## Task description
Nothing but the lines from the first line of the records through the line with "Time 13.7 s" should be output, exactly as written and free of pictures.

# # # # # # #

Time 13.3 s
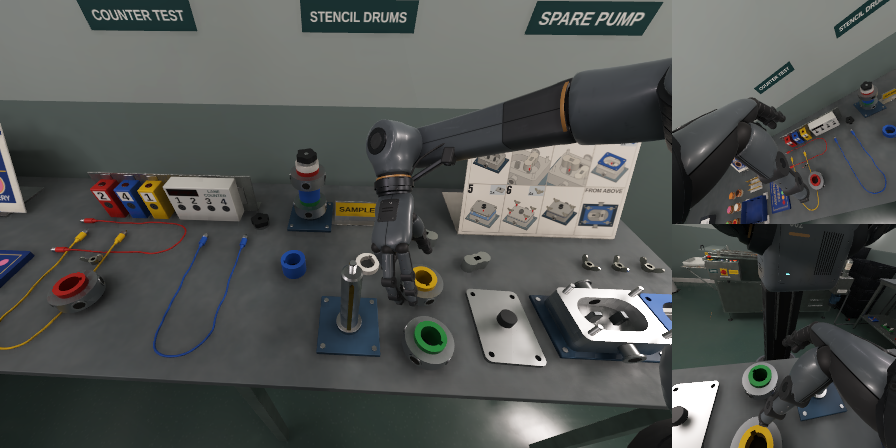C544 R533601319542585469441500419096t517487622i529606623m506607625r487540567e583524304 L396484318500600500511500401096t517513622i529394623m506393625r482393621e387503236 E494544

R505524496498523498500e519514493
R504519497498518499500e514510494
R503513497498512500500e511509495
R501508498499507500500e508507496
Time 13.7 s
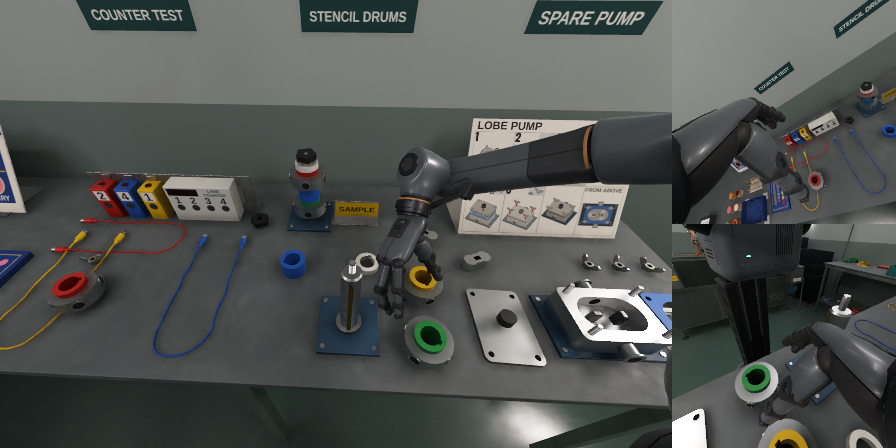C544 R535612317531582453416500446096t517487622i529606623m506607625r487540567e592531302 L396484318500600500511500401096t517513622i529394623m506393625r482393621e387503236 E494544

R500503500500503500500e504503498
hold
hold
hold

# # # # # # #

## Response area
Time 13.3 s
C544 R533601319542585469441500419096t517487622i529606623m506607625r487540567e583524304 L396484318500600500511500401096t517513622i529394623m506393625r482393621e387503236 E494544

R505524496498523498500e519514493
R504519497498518499500e514510494
R503513497498512500500e511509495
R501508498499507500500e508507496
Time 13.7 s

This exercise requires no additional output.